Valentine had considered assigning someone unobtrusive but reliable, like the Texan drover Jefferson, to keep an eye on M'Daw, but the old Quisling had been as willing as any on the march, and complained not at all. Valentine was inclined to trust him. Keeping track of worries in the current predicament was like following individual ants pouring from a kicked-open hill.

Mrs. Smalls was the only one excepted from the ceremony, though Narcisse ministered to the pregnant woman as midwife and cook. She and her husband were confined to their tent. The baby had dropped, and they were expecting it to be born any day.

Valentine had Mrs.
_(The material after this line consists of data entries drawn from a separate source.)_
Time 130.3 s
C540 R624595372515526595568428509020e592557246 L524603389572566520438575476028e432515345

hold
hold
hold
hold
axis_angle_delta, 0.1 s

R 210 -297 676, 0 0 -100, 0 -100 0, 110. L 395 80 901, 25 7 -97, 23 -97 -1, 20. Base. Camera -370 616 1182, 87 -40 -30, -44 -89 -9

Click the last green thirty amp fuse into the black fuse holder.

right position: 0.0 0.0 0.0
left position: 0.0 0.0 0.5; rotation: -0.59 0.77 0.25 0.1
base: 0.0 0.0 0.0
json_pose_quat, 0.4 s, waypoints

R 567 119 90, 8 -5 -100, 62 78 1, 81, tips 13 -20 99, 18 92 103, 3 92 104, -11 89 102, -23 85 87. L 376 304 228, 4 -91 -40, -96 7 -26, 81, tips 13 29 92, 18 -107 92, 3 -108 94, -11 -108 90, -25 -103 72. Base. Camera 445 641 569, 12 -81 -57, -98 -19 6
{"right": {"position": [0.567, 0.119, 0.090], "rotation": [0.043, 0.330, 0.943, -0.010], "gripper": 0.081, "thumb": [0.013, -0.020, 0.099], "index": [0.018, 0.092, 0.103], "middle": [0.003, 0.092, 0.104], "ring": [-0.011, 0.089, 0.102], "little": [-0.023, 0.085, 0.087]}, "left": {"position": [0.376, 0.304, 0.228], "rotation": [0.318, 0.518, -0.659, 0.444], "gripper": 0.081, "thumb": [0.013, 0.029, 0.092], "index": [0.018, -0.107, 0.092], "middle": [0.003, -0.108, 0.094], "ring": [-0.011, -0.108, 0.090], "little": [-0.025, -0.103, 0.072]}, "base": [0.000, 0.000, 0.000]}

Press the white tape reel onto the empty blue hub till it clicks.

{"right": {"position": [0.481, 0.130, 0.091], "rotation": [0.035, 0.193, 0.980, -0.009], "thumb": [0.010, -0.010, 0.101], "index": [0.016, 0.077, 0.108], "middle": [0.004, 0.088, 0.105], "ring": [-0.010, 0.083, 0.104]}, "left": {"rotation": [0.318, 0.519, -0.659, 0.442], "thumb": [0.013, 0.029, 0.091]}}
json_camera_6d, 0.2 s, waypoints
Smalls on his mind as he paced back and forth at the drainage ditch, watching the next two truckloads of sand and bags make their way to the waiting shovel-wielding prisoners.

"Your shift was over a half hour ago, sir," Styachowski said. She passed him a hot cup of roasted chicory coffee, sweetened to a syrup with molasses. The mixture had been passed around as the closest thing to real coffee they could make in quantity.

Valentine gulped and looked through the steam at Styachowski. Even dripping wet she managed to look neat, though there were circles under her eyes, made worse by pallid skin and close-cropped hair. Styachowski had been tireless at the riverbank, still working when men twice her size dropped in exhaustion.

"I can go a couple more hours. Do two more dry in your bunk, Styachowski."

"lean-"

He swiveled his gaze to the prisoners. "Hey, you two there, don't pack 'em like sausages, or they'll burst under pressure."

"Sorry, sir," the prisoner with the shovel replied. He wore a faded Guard uniform with POW stenciled in orange across his back and down his pant leg.

"Sorry, Styachowski, you were saying?

"Nothing, sir."

"Then move along. I'll cover your duty."